Negative exponents can be a bit tricky at first, but once you get the hang of them, they'll be a powerful tool in your math toolkit. The rule to remember is: whenever you see a negative exponent, think about flipping the base to turn it positive. For instance, if you encounter an expression like \( x^{-n} \), this is equivalent to \( \frac{1}{x^n} \). Basically, you're taking the reciprocal of the base and getting rid of the negative sign by making the exponent positive.
In our exercise, we found \((xy)^{-1}\). Using our negative exponent rule, we changed this to \(\frac{1}{xy}\). The negative exponent inverts the base, moving it from the denominator to the numerator (or vice versa) as needed. Keeping this rule in mind makes handling negative exponents much simpler.

Simplifying expressions involves reducing them to their simplest form. This usually means breaking down complex terms and rewriting them to be more manageable. When working with exponents, it's crucial to follow the exponent rules, like the negative exponent rule we discussed.
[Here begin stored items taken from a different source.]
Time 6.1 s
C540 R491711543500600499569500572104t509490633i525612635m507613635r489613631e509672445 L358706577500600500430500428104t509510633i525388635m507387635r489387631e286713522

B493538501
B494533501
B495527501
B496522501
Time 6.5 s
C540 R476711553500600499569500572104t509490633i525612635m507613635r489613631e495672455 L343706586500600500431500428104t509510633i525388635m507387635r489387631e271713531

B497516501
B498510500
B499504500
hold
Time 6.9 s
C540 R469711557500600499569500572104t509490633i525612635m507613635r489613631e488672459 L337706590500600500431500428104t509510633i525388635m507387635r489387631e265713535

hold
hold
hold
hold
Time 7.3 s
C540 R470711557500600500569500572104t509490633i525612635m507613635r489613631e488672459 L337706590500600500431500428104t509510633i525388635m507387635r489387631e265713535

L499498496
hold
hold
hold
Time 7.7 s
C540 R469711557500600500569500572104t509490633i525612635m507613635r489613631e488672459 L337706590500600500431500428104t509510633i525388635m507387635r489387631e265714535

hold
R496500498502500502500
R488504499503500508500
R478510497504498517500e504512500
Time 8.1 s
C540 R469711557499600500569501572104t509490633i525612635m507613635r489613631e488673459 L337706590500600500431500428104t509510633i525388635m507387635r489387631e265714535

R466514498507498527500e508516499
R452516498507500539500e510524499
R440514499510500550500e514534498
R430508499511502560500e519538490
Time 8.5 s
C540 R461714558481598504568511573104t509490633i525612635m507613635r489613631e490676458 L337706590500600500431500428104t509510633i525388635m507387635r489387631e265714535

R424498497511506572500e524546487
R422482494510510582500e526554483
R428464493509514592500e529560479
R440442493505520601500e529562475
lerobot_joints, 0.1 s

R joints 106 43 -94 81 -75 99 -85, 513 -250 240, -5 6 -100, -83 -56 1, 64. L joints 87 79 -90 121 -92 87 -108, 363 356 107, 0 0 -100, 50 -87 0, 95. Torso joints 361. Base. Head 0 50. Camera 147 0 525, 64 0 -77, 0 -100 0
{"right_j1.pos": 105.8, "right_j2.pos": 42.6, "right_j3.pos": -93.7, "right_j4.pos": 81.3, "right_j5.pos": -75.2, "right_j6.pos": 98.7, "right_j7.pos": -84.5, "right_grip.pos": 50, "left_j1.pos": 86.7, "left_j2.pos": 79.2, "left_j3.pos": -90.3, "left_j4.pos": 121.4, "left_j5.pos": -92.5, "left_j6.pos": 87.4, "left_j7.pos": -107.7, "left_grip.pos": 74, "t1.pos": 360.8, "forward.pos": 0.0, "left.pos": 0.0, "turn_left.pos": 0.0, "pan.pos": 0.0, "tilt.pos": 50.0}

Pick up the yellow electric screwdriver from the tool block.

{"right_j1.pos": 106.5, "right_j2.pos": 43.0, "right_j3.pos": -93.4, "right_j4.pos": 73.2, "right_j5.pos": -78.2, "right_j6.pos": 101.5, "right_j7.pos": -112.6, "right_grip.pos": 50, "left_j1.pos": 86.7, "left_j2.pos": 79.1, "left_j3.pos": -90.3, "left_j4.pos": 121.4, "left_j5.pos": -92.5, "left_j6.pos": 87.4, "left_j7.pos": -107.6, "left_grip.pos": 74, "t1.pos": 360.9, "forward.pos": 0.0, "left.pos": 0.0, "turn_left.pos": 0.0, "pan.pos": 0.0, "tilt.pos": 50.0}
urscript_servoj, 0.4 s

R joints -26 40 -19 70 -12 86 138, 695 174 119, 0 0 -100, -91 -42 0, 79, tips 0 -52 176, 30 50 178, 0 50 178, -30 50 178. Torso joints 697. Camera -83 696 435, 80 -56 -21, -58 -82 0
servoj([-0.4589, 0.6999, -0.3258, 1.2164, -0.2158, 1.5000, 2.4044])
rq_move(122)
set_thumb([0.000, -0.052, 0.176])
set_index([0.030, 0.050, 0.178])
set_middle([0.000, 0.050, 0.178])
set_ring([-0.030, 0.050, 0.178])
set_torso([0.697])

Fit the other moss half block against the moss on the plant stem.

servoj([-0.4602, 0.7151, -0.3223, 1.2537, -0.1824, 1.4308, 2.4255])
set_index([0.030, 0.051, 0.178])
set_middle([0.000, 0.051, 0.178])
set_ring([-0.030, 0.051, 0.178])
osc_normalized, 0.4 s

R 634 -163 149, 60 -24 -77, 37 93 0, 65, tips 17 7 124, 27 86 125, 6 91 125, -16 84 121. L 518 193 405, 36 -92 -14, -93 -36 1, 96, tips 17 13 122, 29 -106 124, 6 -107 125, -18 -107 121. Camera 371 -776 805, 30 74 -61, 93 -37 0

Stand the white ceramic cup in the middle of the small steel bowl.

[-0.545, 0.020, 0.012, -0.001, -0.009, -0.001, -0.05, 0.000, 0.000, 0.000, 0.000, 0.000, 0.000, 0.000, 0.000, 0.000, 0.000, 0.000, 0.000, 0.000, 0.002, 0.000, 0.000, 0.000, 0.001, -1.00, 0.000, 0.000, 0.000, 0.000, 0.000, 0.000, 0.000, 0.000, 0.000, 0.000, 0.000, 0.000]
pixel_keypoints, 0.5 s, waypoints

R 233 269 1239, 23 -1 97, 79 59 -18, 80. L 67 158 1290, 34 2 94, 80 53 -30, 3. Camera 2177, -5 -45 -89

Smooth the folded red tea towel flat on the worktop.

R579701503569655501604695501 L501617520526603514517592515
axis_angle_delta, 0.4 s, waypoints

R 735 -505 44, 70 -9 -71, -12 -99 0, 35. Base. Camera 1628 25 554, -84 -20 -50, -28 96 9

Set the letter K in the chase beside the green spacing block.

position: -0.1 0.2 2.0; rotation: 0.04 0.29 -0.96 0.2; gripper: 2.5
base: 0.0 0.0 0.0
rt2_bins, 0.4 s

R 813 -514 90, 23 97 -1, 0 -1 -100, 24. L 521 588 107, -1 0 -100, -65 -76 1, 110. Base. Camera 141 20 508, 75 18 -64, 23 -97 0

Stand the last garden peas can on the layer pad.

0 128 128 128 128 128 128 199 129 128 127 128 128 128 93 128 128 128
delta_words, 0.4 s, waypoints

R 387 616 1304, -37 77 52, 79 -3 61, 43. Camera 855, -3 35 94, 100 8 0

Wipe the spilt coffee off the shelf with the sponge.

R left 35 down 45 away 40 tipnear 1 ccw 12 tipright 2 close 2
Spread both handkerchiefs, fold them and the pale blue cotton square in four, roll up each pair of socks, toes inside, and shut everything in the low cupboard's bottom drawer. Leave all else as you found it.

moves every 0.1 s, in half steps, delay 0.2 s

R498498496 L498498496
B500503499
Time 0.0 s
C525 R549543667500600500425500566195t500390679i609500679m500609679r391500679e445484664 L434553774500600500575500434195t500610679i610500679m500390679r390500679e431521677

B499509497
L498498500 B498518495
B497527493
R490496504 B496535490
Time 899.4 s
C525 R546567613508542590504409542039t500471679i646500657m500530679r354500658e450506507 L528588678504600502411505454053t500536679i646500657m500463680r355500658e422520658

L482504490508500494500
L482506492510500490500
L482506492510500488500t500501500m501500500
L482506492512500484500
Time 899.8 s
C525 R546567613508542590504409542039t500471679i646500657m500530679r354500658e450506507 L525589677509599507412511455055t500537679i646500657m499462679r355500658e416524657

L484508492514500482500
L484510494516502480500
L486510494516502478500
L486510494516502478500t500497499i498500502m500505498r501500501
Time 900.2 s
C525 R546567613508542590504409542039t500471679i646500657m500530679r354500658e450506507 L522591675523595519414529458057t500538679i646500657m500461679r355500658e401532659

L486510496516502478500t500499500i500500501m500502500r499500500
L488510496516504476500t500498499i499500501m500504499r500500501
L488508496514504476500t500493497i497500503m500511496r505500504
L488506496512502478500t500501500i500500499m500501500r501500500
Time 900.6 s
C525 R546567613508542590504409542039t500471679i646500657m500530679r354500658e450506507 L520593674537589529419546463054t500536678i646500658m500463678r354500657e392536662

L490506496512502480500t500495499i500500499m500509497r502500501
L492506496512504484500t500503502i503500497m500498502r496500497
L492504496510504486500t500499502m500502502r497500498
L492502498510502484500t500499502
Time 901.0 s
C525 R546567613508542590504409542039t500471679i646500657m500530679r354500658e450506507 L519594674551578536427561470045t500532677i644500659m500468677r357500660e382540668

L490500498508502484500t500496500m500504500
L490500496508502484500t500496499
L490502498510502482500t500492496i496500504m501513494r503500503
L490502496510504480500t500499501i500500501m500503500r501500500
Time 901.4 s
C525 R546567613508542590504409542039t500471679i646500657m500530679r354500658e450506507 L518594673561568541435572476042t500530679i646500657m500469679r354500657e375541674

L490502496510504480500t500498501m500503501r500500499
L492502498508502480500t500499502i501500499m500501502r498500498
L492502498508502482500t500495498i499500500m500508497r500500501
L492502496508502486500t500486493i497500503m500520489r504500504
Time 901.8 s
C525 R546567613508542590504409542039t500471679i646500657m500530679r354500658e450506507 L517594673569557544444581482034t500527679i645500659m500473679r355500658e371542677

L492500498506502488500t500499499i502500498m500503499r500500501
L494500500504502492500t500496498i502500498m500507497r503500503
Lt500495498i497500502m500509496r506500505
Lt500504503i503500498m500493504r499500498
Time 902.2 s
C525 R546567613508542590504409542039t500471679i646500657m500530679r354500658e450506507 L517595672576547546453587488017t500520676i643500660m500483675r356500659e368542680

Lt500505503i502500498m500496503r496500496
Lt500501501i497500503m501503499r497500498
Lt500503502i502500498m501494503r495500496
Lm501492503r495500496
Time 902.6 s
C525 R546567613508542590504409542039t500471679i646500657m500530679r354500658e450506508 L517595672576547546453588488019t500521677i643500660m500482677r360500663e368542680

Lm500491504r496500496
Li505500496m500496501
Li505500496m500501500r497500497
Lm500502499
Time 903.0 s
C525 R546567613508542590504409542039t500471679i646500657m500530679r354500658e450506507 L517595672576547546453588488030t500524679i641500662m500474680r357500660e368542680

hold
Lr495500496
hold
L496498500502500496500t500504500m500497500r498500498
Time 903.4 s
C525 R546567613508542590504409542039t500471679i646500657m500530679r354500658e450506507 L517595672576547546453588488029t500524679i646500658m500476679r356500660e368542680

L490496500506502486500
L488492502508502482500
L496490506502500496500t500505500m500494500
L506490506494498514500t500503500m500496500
In our problem, we started with the expression \( \frac{5 a^{2}}{(x y)^{-1}} \). By applying the negative exponent rule, we changed it to \( \frac{5 a^{2}}{\frac{1}{xy}} \). Next, knowing that dividing by a fraction is the same as multiplying by its reciprocal, we turned it into a straightforward multiplication problem: \( 5a^2 \times xy \).
Simplifying expressions often involves transforming complex fractions into easier products, just like we did here. It's all about reshaping the expression in a way that's easier to understand and work with.

Algebraic multiplication seems straightforward, but ensuring the correct application of it is vital in obtaining a correct expression. Whether you're multiplying numbers, variables, or a combination of both, keep the multiplication rules in mind to maintain accuracy.
In our exercise, we reached the multiplication part: \( 5a^2 \times xy \). Here, you multiply the constants and variables separately. Start by multiplying the constants (or coefficients) which gives you \(5\) in this case. Then, simply multiply the like bases together under the rules of exponents. This means adding the exponents when the bases are the same.
So \( a^2 \times a^0 = a^{2+0} \), however, since \(xy\) has no exponents shown, it implies each is raised to the power of 1, thus \(x^1y^1\). Finally, assembling these products gives the expression \(5a^2xy\). Remember, clear and careful multiplication keeps expressions accurate and simplified.